My fork paused. Not quite a freeze—more a recalibration, the mental equivalent of slamming to a halt on a road I’d been coasting down.

“That soon?”

“That soon.” His voice was even. Controlled. The commander surfacing through the mate, the way it always did when the mission closed in. “You need to be ready. Rested. Dressed properly.” Those neon-green eyes pinned me—steady, unyielding, sharp enough to cut. “No more surprise bondings.”

I set my fork down.

There it was. Not the explosion I’d braced for—Kaede didn’t explode. He delivered. Precise, quiet, lethal with his aim, and that single sentence carried every ounce of what he’d been chewing on since last night.

I could have defended myself. Could have laid out the tactical reasoning—the spirit daggers, the gap between attack and aid, the weapon no one could strip from me. He already knew all of it. Vowels would have explained. Ryzen would have confirmed.

So instead I met his eyes and gave him the only thing he actually needed.

“I should have told you first.”

His jaw tightened. A muscle jumped beneath the sharp line of his cheekbone.

“Yes.” One word. Loaded with everything he wasn’t saying. “You should have.”

I held his gaze. Didn’t flinch. Didn’t excuse. “I’m sorry.”

The mess hall hummed around us—the ambient noise of a warship in transit, crew moving in distant corridors, the ventilation cycling recycled air that tasted faintly metallic. Between us, the golden-neon-green thread burned. Bright. Steady. Bruised at the edges, but not broken.

Never broken.

Kaede exhaled through his nose. Slow. Deliberate. Then he picked up his own cup and drank—a motion that looked casual and wasn’t.

“Eat,” he said. “You need your strength for what’s coming.”

Not forgiveness. Not yet. But the absence of escalation, which from Kaede was practically a peace offering.

I picked up my fork and finished my meal.
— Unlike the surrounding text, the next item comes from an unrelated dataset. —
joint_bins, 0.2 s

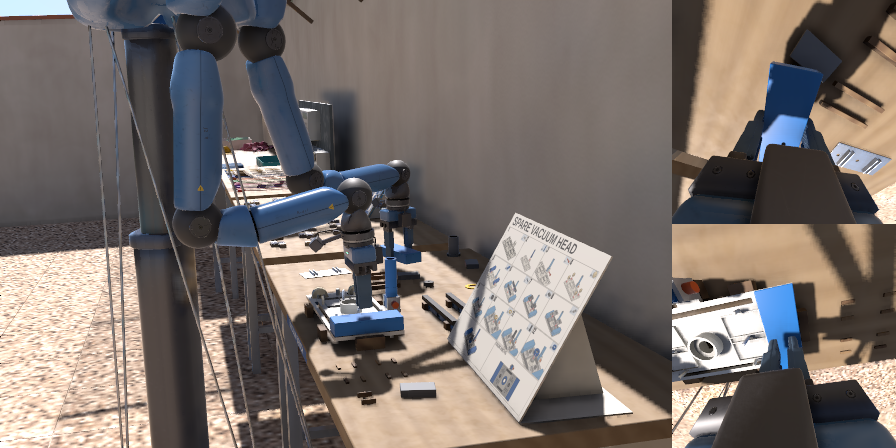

By the time I pushed my tray back, the restless edge in my chest had quieted.

Not gone. The worry was still there—the CEG, the Verya, the battle with the Quaww we were walking into with our eyes open. But underneath the worry, something new.

Steadiness.

I reached inward. Counted the threads. Distant but present, each one a star in the constellation I carried inside my chest. And now emerald, burning bright against my mental walls. Larger than the others. Different. A bond forged in desperation and sealed in something that might, given time and survival, become more.

A new thread. A new weapon.

One more piece of my constellation had clicked into place.